Correspondingly, when the RIPK3 gene was overexpressed in RAW264.7 cells by shRNA-RIPK3 lentiviral transduction (LV-RIPK3-OE), GLUD1 expression increased, while the enzyme activity of GLUD1 also increased (Fig. 6G-H), which led to a higher level of α-KG in the LV-RIPK3-OE+ET group (Fig. 6I). These results indicated that increasing RIPK3 can promote the enzyme activity of GLUD1 to increase the level of α-KG. The expression of iNOS and TNF-ɑ in the LV-RIPK3-OE+ET group was significantly decreased after increasing the expression of RIPK3, which showed that overexpression of RIPK3 can promote the enzyme activity of GLUD1, thus strengthening the effect of α-KG on promoting ET and alleviating the inflammatory reaction (Fig. 6G). Taken together, RIPK3 can mediate the inflammatory response induced by LPS and enhance ET through glutaminolysis.
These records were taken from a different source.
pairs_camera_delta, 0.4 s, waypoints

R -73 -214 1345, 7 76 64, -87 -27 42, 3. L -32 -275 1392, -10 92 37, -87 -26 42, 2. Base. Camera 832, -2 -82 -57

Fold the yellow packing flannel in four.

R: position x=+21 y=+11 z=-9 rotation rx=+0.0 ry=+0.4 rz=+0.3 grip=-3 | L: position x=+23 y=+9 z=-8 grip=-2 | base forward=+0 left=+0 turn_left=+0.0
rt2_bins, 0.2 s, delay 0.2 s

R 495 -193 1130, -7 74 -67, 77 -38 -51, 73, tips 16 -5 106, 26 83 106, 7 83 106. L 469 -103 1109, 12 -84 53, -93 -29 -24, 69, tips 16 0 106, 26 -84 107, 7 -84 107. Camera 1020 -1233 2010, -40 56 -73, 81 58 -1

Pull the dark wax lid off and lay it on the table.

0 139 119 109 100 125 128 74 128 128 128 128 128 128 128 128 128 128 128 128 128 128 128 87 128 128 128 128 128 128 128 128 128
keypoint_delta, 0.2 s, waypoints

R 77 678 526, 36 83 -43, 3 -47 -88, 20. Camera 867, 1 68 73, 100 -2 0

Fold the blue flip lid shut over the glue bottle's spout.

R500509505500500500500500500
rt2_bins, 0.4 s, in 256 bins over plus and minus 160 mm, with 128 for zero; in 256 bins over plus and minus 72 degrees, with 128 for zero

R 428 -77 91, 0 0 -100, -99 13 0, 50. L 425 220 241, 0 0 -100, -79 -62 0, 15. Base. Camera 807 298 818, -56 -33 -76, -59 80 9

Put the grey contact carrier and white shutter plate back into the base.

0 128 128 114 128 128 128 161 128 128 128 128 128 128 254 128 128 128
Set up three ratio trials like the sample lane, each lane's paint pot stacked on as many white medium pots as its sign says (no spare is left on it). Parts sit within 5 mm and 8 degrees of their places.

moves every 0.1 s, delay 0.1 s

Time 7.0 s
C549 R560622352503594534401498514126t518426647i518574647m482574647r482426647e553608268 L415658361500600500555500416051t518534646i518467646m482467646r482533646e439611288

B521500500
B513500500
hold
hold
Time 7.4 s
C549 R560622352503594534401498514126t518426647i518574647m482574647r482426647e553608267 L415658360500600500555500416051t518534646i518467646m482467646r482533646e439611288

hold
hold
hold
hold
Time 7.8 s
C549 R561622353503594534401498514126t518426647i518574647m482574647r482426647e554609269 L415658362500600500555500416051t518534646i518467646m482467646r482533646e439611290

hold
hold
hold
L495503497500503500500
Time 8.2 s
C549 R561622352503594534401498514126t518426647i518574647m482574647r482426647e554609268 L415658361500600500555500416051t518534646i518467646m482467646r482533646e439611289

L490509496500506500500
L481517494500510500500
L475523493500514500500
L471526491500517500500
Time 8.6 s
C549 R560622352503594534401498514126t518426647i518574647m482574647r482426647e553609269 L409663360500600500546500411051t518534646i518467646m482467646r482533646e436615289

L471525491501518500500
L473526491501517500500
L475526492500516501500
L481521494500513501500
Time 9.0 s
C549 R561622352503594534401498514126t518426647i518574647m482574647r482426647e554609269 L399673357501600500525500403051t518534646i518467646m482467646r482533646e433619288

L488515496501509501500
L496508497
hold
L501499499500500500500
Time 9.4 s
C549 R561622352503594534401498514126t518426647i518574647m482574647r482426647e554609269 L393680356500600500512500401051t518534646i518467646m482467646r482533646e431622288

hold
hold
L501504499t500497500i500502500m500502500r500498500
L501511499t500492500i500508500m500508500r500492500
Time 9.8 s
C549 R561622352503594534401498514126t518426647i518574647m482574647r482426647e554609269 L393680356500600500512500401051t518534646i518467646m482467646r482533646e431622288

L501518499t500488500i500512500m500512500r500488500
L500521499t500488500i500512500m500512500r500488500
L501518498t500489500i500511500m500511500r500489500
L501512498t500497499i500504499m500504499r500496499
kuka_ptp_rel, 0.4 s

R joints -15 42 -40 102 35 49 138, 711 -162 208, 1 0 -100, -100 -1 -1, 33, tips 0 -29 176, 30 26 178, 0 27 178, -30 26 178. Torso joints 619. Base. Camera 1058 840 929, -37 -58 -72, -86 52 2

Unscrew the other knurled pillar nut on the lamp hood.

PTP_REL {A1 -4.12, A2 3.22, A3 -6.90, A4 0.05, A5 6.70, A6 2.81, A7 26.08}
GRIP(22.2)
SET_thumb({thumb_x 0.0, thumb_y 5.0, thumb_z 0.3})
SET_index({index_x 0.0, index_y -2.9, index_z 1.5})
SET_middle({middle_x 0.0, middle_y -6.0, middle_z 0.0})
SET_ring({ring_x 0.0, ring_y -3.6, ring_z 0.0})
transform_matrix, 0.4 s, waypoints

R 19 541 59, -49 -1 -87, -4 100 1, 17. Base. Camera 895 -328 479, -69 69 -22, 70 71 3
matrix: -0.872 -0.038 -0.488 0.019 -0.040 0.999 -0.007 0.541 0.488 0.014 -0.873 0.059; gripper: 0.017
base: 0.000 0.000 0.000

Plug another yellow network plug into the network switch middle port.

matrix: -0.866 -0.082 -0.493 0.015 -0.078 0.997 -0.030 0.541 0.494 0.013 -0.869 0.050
TBK1 participates in glutaminolysis by mediating the phosphorylation of RIPK3 to promote ET
TBK1 is required in ET both in vivo and in vitro; however, the specific mechanism of how TBK1 participate in ET is still unclear. As TBK1 promoted the phosphorylation of RIPK3, we next sought to determine whether TBK1 participated in the glutamine metabolic pathway to promote ET. We knocked down the expression of TBK1 by using siRNA and found that the expression of GLUD1 in the TBK1-siRNA+ET group was lower than that in the ET group (Fig. 7A), as well as the enzyme activity of GLUD1 (Fig. 7B). In addition, the level of α-KG was also decreased in the TBK1-siRNA+ET group compared with the ET group (Fig. 7C). Flow cytometry showed that the ratio of M1 macrophages was lower in the TBK1-siRNA+ET group than in the ET group (Fig. 7D). Taken together, these findings demonstrated that the decrease in TBK1 expression could reduce the expression of phosphorylated RIPK3 and then affect the enzyme activity of GLUD1, resulting in a decrease in the production of α-KG. Finally, shRNA-TBK1-OE lentiviral particles were used to increase TBK1 expression in RAW264.7 cells. Compared with the ET group, overexpression of TBK1 could successfully increased the expression of GLUD1 (Fig. 7E). Additionally, the enzyme activity of GLUD1 increased, and the level of α-KG increased in the LV-TBK1-OE+ET group compared with the ET group (Fig. 7F-G). All of these findings indicated that the expression of TBK1 can mediate the phosphorylation of RIPK3, thereby inducing GLUD1 to decompose glutamine to produce α-KG. These results suggested that the modulation of glutamine metabolism, which plays a vital role in macrophage ET, would be an attractive strategy for harnessing macrophage-mediated immune responses.